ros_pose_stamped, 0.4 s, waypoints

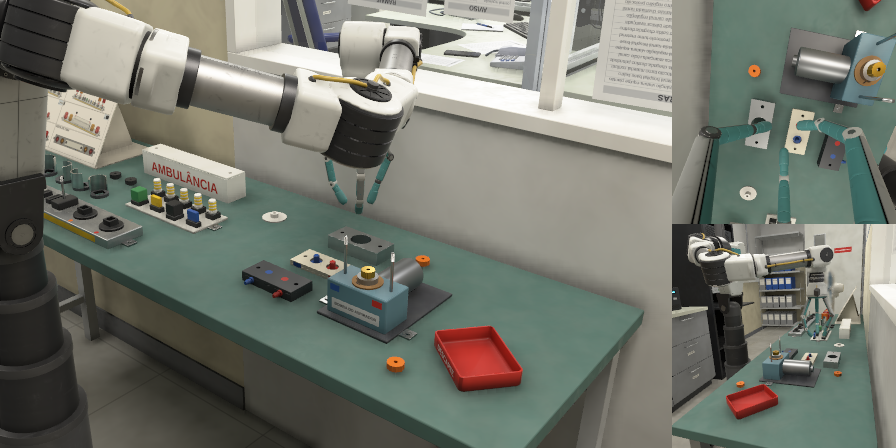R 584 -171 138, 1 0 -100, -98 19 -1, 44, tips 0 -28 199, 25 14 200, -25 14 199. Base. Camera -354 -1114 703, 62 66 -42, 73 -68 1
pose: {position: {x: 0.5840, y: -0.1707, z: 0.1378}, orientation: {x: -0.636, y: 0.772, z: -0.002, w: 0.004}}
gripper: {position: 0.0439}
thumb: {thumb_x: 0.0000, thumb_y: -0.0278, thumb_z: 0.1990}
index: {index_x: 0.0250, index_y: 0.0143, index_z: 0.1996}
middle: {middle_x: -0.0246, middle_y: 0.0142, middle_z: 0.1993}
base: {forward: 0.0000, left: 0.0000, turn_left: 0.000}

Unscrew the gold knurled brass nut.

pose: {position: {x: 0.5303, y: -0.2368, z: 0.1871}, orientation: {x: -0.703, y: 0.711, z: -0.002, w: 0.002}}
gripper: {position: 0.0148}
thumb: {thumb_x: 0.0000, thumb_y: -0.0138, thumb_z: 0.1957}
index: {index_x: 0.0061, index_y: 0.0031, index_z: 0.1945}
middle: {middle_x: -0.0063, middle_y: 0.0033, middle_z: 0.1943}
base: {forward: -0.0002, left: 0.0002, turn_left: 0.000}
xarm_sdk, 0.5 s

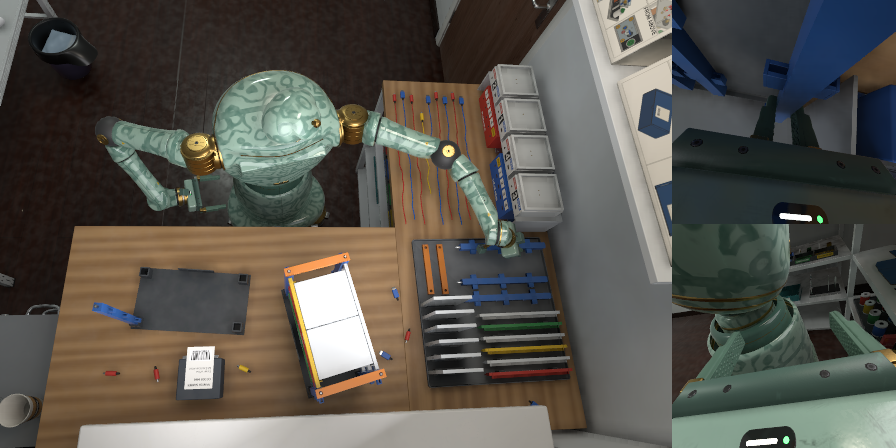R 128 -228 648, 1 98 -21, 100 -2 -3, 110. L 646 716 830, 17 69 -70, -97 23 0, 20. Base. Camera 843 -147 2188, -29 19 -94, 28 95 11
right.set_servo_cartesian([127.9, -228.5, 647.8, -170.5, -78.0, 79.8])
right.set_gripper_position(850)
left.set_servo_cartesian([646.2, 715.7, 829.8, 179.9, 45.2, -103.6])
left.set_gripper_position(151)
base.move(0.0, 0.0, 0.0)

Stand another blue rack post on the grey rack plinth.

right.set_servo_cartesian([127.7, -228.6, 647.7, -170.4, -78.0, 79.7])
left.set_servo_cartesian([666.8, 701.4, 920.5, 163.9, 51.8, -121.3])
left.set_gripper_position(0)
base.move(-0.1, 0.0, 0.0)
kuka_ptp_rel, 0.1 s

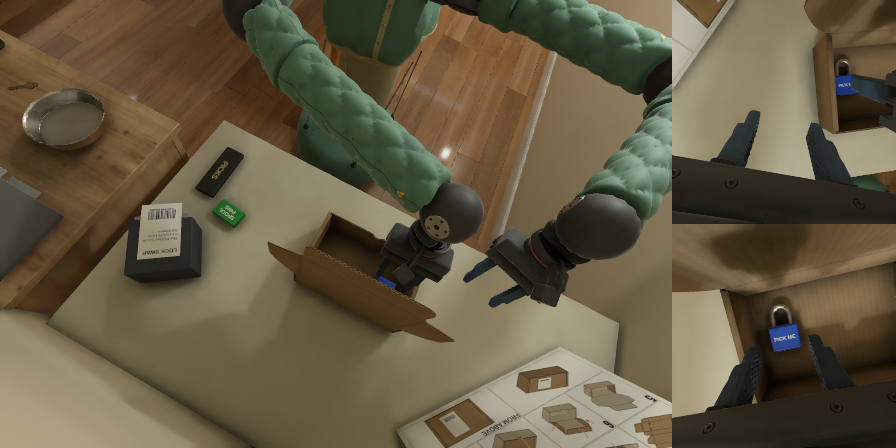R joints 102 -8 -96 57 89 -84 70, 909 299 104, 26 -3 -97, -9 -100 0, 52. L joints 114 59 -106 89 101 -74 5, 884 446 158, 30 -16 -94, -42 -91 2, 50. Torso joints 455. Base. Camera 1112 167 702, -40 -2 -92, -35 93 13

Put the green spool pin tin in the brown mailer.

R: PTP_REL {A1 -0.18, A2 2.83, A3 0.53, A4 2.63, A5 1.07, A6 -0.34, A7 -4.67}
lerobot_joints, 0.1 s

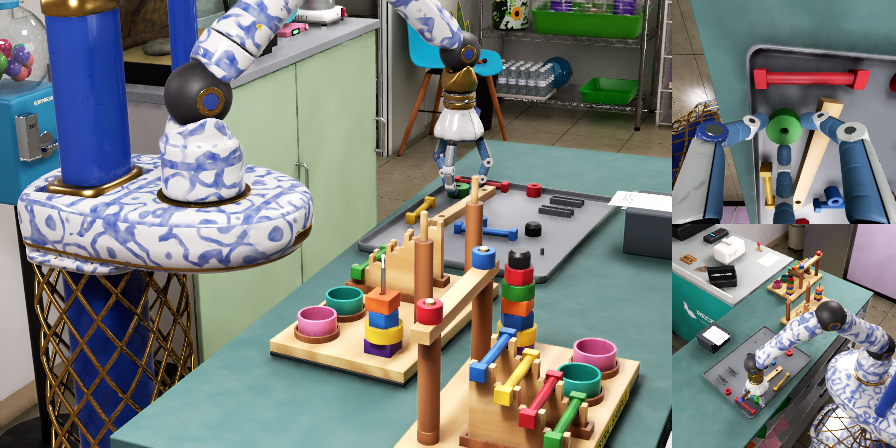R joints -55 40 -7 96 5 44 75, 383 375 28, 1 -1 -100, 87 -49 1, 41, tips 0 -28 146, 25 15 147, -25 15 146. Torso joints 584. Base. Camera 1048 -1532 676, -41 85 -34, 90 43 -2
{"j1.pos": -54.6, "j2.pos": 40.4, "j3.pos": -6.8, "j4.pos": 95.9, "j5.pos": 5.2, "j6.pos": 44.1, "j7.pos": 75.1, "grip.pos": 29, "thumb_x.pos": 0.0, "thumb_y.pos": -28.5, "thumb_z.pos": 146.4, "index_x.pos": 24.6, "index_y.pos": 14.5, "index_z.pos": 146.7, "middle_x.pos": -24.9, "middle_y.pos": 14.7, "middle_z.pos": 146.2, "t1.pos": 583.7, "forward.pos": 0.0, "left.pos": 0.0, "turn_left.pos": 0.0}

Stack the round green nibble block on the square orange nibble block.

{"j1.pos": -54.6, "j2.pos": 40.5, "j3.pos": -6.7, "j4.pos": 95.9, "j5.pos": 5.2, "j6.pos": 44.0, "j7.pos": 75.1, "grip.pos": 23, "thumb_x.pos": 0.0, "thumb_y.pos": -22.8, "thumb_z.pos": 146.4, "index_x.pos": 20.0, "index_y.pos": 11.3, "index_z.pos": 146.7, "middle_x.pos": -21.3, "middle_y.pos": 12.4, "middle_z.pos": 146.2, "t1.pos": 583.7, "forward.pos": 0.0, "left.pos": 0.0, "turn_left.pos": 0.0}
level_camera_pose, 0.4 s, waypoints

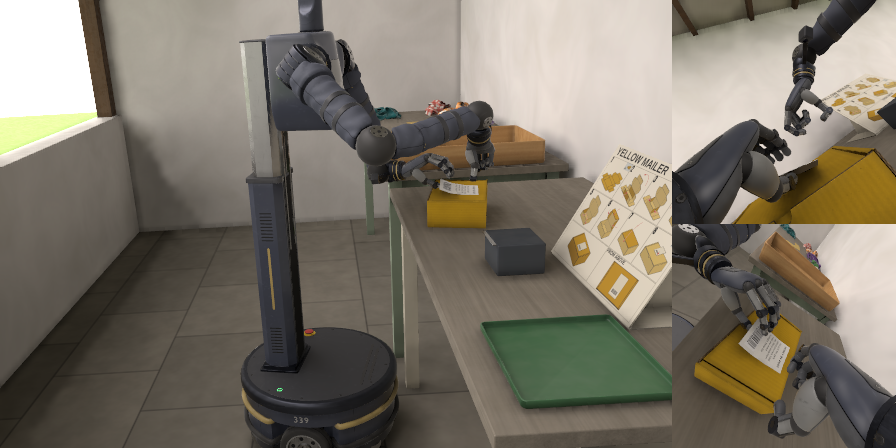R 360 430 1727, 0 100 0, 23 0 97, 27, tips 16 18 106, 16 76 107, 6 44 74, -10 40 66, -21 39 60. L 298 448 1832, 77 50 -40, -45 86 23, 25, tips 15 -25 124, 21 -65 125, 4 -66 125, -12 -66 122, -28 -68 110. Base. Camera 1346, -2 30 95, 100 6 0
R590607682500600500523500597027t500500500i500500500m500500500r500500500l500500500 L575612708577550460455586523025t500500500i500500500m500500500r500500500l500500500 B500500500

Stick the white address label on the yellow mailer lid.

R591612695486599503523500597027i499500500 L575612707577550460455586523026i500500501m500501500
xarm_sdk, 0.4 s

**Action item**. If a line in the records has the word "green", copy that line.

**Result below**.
Put the green spool pin tin in the brown mailer.
Stack the round green nibble block on the square orange nibble block.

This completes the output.